Material-barrier Tunneling in One-dimensional Few-boson Mixtures
Anika C. Pflanzer, Sascha Z\"ollner, Peter Schmelcher

TL;DR
This paper investigates the quantum dynamics of strongly interacting one-dimensional bosonic mixtures, revealing how a localized species acts as a barrier and influences tunneling and correlated states, with implications for understanding few-body quantum systems.
Contribution
It introduces a detailed analysis of how a localized species in a bosonic mixture acts as an effective barrier and affects inter-species dynamics, including induced attractions and correlated states.
Findings
Localized species can serve as an effective potential barrier.
Backaction induces attraction that can dominate intra-species interactions.
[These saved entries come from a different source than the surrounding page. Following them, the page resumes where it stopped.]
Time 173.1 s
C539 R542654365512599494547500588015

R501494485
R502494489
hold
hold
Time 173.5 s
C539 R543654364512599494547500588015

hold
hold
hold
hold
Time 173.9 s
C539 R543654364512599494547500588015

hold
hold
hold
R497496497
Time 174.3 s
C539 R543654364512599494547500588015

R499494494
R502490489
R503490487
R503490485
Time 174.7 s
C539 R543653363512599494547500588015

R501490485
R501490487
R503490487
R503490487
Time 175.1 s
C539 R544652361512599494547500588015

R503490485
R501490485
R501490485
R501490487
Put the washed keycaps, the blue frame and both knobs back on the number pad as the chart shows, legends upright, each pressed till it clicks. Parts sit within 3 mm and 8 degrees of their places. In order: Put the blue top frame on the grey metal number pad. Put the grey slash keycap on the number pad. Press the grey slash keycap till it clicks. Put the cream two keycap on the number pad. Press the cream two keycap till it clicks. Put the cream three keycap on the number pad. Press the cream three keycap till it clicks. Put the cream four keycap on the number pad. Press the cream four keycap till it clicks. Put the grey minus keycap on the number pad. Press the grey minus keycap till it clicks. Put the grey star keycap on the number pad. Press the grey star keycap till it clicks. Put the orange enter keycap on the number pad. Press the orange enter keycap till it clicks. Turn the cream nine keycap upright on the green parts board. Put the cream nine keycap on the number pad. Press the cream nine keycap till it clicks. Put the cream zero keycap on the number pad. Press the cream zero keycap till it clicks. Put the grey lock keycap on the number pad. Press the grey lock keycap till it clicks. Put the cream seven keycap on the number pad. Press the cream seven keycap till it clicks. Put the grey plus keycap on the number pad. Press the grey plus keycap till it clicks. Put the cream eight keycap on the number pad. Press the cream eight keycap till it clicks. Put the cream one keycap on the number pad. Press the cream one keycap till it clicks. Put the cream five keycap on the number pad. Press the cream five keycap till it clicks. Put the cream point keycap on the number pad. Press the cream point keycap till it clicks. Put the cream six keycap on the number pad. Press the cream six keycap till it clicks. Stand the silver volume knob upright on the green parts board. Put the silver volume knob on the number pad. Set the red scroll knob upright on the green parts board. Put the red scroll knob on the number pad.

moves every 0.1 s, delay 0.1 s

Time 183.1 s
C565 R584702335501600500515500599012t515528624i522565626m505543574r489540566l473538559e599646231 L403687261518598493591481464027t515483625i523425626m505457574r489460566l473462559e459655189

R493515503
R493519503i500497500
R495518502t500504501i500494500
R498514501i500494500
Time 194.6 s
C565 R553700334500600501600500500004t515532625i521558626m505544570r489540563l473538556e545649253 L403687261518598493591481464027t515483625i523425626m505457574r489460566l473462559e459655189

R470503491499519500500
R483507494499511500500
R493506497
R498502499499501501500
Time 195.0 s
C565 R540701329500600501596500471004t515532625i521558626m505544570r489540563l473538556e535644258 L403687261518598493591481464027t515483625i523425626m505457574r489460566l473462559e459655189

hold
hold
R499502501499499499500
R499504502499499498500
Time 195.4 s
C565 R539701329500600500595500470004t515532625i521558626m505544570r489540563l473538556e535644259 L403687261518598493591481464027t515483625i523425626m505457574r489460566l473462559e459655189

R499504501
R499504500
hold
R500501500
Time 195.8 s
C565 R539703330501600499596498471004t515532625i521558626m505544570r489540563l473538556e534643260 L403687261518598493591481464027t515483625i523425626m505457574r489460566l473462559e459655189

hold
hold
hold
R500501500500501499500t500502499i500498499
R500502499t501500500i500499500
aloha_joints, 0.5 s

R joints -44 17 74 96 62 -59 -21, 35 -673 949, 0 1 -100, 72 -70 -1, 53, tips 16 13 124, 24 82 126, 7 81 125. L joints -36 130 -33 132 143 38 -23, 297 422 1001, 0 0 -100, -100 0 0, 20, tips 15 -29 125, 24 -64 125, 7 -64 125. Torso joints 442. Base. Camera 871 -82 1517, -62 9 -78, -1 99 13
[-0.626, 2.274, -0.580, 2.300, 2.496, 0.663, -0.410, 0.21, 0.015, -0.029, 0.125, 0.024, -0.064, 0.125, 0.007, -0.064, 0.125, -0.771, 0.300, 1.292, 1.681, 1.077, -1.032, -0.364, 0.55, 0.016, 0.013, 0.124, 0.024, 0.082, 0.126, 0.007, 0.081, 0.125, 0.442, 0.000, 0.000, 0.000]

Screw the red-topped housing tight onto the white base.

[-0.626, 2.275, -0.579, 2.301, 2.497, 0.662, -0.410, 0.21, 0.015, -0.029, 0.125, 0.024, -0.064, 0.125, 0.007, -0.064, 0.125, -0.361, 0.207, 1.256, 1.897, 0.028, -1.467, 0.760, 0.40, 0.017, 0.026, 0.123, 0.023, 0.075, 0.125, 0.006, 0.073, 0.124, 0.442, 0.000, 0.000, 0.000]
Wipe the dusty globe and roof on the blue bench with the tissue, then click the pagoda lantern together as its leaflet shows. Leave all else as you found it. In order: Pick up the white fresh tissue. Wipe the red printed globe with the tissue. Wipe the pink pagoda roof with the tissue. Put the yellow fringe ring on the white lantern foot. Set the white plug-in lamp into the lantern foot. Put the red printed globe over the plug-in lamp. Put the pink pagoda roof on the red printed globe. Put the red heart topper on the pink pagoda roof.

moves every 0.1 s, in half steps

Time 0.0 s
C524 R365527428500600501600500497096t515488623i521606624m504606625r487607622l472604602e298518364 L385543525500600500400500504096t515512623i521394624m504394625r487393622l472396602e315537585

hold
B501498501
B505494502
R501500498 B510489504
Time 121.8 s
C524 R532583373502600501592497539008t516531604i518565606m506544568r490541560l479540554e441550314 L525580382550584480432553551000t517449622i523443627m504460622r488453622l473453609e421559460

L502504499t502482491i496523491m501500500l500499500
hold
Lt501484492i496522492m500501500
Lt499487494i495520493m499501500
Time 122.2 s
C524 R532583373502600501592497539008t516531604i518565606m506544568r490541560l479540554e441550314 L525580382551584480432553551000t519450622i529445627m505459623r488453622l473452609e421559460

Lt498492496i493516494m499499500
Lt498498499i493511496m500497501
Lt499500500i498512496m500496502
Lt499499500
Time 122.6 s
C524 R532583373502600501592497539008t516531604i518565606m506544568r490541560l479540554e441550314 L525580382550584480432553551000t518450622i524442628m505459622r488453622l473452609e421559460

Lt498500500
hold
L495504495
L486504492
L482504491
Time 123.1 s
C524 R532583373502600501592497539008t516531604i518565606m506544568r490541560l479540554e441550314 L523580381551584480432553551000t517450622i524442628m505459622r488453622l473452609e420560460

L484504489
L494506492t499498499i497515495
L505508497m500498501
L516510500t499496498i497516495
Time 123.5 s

Backaction significantly alters tunneling dynamics of bound pairs.
Abstract
We study the quantum dynamics of strongly interacting few-boson mixtures in one-dimensional traps. If one species is strongly localized compared to the other (e.g., much heavier), it can serve as an effective potential barrier for that mobile component. Near the limit of infinite localization, we map this to a system of identical bosons in a double well. For realistic localization, the backaction of the light species on the "barrier" atoms is explained--to lowest order--in terms of an induced attraction between these. Even in equilibrium, this may outweigh the bare intra-species interaction, leading to unexpected correlated states. Remarkably, the backaction drastically affects the inter-species dynamics, such as the tunneling of an attractively bound pair of fermionized atoms.